Lalu, dia terbangun di dunia yang berbeda...
Semua seutuhnya Sakuta ceritakan.
Sakuta juga mengatakan kalau dia tidak mengerti situasinya, dan dia
berharap Futaba dapat membantu.
Semua ini dilakukan untuk mendengarkan pendapat Futaba tentang
situasi ini dan untuk keluar dari sini.
Futaba menghabiskan mie instan musim dingin dan menyesap kopi
setelah makan.
Dia berkata dengan sungguh-sungguh.
"Dari yang aku dengar dari penjelasanmu, sepertinya ada masalah
di suatu tempat di kepalamu."
"Aku sungguh-sungguh."
Sakuta berkata kepada Futaba dengan serius, sambil memakan nugget
ayam goreng yang tersisa. Bumbu berbahan dasar kecapnya pas dan enak.
"Dengan asumsi ini benar... Maka seharusnya seperti yang kamu
katakan, kan?"
"Maksudnya?"
"Kau seharusnya berada di dunia alternatif "A",
tetapi sekarang kau berada di dunia alternatif "B"."
Futaba meletakkan dua gelas di atas meja percobaan - gelas dengan
"A" dan "B" ditulis dengan pena hitam yang aneh. Pada
awalnya, dia memasukkan batang pengaduk kaca ke dalam gelas "A", dan
Futaba pindah ke gelas "B". Kedua gelas itu dianggap sebagai dunia
yang berbeda, dan batang pengaduknya adalah Sakuta.

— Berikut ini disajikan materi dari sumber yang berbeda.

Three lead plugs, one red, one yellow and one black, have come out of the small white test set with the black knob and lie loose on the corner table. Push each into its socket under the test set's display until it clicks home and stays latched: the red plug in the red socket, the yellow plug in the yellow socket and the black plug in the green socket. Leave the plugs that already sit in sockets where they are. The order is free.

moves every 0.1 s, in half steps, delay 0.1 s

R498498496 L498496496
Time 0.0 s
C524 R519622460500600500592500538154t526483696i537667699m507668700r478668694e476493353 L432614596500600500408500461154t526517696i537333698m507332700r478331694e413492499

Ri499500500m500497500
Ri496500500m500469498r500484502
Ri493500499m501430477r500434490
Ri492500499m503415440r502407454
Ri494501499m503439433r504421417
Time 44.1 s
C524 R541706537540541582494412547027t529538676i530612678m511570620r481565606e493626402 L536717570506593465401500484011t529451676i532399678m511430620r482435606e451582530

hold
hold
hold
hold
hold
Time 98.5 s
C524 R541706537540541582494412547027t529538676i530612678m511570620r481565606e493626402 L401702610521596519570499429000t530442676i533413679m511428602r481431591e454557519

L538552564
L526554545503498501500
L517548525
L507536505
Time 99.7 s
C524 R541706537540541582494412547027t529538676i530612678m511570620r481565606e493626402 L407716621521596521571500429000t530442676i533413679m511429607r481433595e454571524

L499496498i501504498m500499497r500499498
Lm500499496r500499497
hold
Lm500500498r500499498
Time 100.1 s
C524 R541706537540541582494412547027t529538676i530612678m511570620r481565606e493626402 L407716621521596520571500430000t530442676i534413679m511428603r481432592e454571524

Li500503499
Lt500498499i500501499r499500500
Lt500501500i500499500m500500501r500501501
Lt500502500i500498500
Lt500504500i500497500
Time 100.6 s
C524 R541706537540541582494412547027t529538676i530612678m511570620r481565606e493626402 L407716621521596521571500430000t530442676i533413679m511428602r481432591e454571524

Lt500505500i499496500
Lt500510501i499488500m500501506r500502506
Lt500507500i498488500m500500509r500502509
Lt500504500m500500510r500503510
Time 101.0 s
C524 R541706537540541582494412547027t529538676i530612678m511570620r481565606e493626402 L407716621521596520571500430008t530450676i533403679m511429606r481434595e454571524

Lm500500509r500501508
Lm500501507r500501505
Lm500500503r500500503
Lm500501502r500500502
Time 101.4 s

"Bahkan jika bukan ini masalahnya, mekanika kuantum memiliki
penjelasannya. Dunia dengan segala kemungkinan selalu ada di samping kita,
termasuk masa lalu dan masa depan."
"Tapi secara umum, kamu tidak bisa mengetahuinya, kan?"
Sakuta telah mendengar ini dari Futaba di dunia lain sebelumnya.
"Karena tumpang tindih, tidak mungkin untuk diketahui. Bahkan
jika itu dapat diketahui, akal sehat manusia dapat disangkal secara tidak
sadar. Biasanya, itu bekerja seperti ini."
Futaba memandang Sakuta berdasarkan apa yang dia katakan.
Sakuta tidak berpikir dia istimewa atau abnormal, hanya karena dia
bertemu Shoko, dia memiliki kesempatan untuk mengetahuinya secara pribadi dan
mengalaminya secara pribadi.
Ada dunia di mana Sakuta tewas, dan ada juga dunia di mana Mai
terlibat dalam kecelakaan mobil. Sakuta hanya tahu bahwa ada kemungkinan
seperti itu di dunia...
Memikirkannya seperti ini, Sakuta pikir dunia ini mungkin salah
satu masa depan yang dilihat Shoko. Sakuta baru saja mengunjungi dunia yang
Shoko lihat dan memastikan keberadaannya. Sakuta menerima pernyataan ini di dalam
hatinya, karena dia benar-benar tidak berpikir bahwa dunia dapat diciptakan
hanya untuk kenyamanannya sendiri.
"Namun, apakah "dunia alternatif" ini benar-benar
ada pada saat yang sama?"
Jika ini adalah mimpi Sakuta, rasanya lebih bisa diterima. Sakuta
memiliki pemikiran ini entah bagaimana.
"Itu benar untuk kamu yang bisa mengenalinya, dan tidak ada
untukku yang tidak bisa mengenali. Penjelasan ini seharusnya begitu."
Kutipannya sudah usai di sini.